Generate targets pipeline code for GWAS meta-analysis — generate_gwas_meta

Generates a complete targets / tarchetypes pipeline as a character string, ready to be pasted into a _targets.R file. The generated code covers per-cohort preparation, LDSC heritability estimation, per-ancestry and all-populations IVW meta-analysis, loci extraction, Manhattan plots (with PDF and high-DPI PNG export targets for fast report rendering), and MR-MEGA MDS. Validates trait_type, n_col, and manifest_df before generating any code.
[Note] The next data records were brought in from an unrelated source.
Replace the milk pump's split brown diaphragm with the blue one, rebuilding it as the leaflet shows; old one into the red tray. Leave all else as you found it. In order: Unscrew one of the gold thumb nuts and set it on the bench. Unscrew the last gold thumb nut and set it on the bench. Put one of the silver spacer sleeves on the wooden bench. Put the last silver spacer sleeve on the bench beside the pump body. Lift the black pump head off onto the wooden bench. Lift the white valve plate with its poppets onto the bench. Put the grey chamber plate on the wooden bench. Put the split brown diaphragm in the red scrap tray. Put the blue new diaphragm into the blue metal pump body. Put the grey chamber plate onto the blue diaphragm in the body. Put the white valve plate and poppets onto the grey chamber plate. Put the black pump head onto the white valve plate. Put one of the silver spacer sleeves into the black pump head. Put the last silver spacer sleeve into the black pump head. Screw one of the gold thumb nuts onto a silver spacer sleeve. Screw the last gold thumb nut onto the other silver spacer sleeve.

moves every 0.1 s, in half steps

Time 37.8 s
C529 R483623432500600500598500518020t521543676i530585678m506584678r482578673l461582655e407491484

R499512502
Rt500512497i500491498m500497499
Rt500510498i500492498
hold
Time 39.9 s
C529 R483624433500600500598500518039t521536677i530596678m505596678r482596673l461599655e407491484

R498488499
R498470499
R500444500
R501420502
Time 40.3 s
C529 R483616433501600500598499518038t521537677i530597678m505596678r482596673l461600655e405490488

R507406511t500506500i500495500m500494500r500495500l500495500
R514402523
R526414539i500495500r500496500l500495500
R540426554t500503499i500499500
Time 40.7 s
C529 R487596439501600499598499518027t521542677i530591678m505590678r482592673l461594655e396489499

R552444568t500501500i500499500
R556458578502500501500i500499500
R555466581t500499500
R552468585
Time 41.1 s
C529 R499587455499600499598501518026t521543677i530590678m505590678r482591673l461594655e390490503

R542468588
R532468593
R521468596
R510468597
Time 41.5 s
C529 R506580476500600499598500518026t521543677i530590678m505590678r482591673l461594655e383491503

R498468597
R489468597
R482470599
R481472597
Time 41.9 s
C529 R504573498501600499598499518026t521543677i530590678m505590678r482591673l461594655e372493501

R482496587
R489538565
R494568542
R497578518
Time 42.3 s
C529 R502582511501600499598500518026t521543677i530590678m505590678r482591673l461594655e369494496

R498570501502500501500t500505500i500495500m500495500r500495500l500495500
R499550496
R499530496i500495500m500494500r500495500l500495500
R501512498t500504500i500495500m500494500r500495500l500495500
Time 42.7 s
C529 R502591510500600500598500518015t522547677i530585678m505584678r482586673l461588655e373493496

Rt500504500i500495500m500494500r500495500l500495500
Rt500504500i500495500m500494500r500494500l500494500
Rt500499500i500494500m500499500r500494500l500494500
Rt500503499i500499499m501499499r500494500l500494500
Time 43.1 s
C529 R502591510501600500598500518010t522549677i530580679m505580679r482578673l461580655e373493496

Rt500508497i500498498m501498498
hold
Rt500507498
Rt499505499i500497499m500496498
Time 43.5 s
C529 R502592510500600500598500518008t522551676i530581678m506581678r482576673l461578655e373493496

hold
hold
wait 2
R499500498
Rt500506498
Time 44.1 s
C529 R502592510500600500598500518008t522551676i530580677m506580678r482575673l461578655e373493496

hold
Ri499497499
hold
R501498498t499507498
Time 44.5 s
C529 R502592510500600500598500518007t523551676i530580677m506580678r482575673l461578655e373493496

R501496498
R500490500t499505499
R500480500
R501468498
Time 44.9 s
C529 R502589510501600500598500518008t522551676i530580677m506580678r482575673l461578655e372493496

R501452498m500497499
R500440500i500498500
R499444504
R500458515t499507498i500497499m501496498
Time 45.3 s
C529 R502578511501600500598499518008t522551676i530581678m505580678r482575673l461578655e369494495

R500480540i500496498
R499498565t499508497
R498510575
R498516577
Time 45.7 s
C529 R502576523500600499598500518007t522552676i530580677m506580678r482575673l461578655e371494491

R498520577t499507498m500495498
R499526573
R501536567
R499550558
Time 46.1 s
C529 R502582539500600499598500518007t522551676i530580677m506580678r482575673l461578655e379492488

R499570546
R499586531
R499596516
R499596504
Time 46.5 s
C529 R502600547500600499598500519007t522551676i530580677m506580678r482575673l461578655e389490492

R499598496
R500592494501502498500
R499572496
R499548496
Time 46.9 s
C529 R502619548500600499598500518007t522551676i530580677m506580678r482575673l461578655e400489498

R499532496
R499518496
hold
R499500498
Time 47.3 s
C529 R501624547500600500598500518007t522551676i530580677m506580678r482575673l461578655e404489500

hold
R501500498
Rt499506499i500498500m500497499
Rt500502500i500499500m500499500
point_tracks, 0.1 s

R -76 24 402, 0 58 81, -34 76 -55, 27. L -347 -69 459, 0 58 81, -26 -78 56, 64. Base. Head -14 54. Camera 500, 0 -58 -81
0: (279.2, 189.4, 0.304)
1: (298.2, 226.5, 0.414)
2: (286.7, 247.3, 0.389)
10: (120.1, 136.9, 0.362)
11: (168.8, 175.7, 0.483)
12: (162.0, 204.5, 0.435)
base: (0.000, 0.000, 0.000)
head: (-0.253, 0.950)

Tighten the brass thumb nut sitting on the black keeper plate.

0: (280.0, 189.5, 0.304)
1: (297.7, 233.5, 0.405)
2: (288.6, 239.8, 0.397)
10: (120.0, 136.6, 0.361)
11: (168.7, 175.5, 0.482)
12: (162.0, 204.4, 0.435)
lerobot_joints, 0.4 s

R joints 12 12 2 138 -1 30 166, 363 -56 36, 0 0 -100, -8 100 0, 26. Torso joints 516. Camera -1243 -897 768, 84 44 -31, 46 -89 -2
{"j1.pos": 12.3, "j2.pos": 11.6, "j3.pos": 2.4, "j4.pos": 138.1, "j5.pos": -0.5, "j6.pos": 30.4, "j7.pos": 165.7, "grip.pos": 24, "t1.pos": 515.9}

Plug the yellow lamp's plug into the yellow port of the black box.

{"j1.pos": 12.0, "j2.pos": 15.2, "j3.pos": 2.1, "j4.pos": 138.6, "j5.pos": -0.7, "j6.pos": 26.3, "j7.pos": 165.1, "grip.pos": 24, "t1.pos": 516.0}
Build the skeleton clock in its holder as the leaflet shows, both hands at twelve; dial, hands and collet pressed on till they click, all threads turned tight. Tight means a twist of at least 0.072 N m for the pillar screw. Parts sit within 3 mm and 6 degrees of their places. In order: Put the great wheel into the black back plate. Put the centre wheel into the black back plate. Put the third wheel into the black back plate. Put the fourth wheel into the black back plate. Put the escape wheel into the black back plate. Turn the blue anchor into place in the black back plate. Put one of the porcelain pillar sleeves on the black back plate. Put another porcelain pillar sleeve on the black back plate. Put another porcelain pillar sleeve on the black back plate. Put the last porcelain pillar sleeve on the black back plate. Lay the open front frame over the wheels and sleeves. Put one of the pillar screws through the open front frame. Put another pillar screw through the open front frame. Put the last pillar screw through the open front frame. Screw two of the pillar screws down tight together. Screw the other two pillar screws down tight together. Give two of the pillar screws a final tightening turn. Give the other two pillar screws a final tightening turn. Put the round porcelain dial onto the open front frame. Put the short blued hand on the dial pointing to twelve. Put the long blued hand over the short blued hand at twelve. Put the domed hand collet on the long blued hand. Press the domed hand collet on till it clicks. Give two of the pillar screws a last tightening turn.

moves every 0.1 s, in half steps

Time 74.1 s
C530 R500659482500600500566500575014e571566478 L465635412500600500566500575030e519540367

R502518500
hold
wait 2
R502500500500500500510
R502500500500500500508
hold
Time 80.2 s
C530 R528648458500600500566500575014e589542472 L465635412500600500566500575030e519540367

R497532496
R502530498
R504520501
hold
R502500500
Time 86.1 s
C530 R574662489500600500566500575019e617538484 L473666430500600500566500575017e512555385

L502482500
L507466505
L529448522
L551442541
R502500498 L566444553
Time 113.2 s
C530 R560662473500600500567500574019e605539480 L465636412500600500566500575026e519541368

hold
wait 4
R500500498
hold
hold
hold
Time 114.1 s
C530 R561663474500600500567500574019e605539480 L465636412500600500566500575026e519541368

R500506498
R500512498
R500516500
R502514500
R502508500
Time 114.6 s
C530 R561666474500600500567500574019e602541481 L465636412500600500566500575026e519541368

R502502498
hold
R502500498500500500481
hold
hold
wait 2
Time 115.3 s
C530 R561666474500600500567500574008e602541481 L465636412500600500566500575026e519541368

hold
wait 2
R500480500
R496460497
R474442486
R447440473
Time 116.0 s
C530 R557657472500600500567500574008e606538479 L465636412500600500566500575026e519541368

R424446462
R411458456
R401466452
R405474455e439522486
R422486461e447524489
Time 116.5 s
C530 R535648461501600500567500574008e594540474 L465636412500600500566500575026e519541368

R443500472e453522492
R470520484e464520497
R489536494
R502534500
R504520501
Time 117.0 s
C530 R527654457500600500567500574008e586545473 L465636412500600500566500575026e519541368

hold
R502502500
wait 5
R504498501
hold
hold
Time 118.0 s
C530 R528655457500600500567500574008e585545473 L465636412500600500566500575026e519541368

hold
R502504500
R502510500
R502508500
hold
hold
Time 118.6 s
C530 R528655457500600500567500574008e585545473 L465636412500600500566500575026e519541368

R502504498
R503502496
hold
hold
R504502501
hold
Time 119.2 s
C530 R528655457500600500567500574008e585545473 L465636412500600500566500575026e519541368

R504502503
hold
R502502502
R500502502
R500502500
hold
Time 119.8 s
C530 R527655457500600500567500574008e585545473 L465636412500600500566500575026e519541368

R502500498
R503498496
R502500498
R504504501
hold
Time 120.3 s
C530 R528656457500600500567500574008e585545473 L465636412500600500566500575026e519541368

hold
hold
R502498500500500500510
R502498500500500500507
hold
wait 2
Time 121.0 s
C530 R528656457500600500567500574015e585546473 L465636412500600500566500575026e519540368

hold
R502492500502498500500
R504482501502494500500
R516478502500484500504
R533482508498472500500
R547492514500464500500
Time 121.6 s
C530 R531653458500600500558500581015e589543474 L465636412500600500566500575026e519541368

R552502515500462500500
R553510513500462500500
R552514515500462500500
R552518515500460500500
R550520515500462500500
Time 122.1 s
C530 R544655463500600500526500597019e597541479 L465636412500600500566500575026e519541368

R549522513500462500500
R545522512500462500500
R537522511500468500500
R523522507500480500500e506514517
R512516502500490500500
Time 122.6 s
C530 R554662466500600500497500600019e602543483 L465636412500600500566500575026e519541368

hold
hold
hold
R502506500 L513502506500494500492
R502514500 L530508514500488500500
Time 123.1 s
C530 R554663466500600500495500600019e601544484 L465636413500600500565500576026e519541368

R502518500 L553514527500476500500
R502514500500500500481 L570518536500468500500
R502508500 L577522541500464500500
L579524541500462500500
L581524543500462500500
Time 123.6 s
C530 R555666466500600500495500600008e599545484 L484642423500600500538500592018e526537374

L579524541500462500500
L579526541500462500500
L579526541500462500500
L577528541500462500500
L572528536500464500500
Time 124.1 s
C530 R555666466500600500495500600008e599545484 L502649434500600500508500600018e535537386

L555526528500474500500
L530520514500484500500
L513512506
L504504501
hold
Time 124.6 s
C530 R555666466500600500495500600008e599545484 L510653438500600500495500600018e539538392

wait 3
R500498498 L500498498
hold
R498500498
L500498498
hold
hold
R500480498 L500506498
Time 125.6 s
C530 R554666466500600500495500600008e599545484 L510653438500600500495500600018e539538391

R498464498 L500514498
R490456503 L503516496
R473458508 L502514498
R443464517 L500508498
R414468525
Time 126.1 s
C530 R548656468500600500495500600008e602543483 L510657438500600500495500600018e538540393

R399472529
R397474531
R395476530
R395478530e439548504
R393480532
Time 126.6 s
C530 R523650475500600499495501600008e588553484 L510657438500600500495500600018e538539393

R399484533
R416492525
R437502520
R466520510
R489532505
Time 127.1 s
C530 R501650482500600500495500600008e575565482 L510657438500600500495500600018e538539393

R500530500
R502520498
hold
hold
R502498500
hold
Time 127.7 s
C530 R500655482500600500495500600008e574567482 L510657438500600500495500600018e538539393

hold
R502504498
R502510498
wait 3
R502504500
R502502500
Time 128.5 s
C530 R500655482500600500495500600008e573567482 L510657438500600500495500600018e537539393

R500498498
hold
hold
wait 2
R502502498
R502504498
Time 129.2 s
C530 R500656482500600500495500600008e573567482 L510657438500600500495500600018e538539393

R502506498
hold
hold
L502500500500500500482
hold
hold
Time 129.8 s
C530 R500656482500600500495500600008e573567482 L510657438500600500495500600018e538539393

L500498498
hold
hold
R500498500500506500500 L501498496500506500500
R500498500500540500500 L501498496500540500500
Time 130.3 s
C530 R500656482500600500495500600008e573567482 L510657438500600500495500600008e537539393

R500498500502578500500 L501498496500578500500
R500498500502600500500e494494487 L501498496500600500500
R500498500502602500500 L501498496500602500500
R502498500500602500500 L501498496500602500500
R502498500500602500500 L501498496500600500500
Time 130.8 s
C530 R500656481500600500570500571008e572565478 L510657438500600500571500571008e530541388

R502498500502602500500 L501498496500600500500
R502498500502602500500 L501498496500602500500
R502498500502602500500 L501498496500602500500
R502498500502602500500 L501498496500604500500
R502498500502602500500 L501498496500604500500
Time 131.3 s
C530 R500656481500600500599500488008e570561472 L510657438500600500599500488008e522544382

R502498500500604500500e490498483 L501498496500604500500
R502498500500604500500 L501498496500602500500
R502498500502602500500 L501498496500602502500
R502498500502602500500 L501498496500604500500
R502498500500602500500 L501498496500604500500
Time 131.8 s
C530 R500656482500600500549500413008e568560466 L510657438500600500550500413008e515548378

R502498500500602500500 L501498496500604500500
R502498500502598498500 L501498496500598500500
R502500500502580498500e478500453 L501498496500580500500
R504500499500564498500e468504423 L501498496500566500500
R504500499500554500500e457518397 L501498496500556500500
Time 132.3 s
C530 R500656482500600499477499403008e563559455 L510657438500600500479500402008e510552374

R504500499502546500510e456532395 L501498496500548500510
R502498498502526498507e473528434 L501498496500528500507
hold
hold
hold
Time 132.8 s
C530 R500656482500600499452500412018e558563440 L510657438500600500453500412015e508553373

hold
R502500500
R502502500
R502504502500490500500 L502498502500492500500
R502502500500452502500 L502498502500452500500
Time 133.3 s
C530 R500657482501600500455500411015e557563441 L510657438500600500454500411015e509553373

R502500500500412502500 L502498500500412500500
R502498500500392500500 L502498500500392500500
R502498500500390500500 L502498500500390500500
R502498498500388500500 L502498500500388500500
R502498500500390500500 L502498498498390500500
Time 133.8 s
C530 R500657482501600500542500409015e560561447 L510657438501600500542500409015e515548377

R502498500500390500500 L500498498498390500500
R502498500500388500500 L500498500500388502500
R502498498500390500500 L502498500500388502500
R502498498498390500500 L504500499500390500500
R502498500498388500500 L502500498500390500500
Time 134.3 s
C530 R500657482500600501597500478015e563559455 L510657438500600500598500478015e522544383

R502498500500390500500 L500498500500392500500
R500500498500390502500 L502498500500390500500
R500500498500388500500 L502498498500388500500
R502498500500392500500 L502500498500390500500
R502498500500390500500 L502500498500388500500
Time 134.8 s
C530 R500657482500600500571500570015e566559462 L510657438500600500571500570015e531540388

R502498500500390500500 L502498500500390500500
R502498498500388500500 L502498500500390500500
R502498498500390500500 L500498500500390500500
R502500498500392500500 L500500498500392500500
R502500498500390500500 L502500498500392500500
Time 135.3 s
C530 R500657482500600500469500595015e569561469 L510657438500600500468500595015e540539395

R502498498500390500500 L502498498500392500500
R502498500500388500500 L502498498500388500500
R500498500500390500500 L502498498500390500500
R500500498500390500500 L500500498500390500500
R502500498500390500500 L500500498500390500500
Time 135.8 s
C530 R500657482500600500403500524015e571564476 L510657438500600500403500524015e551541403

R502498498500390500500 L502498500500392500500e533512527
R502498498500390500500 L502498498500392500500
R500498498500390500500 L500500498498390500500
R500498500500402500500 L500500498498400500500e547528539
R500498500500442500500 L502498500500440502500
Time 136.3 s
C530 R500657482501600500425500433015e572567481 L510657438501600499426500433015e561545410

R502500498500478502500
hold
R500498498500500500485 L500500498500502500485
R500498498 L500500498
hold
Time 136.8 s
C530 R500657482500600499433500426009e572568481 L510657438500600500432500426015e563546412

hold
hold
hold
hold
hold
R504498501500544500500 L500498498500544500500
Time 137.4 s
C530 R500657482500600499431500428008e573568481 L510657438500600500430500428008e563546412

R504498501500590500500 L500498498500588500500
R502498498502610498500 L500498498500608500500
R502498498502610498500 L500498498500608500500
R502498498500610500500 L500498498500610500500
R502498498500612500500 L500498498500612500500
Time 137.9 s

The manifest is serialized as a tibble::tribble() call in the generated output so the pipeline is self-contained.

Usage

generate_gwas_meta_pipeline(
  trait,
  trait_type,
  n_col,
  manifest_df,
  hm3_path,
  dbsnp_path,
  crew_controller = NULL,
  output_base_dir = "Data",
  manhattan_width = 16,
  manhattan_height = 6,
  manhattan_dpi = 300,
  output_file = NULL
)

Arguments

trait

Trait name used in target names (e.g. "CAD").

trait_type

"binary" or "quantitative" (required, no default).

n_col

Sample size column: "EffectiveN" for binary traits, "N" for quantitative traits (required, no default).

manifest_df

A data frame describing the cohort files to include. Required columns: path (full path to raw summary statistics file), file (basename of the file), cohort (cohort label), ancestry (ancestry label, e.g. "EUR"), study (unique human-readable identifier; must contain no spaces or special characters; does not need to include the ancestry). A tar_name column ({study}_{ancestry}) is automatically added and used as the tar_map target name so that ancestry-based target selectors work reliably. Additional columns are preserved in the serialized output.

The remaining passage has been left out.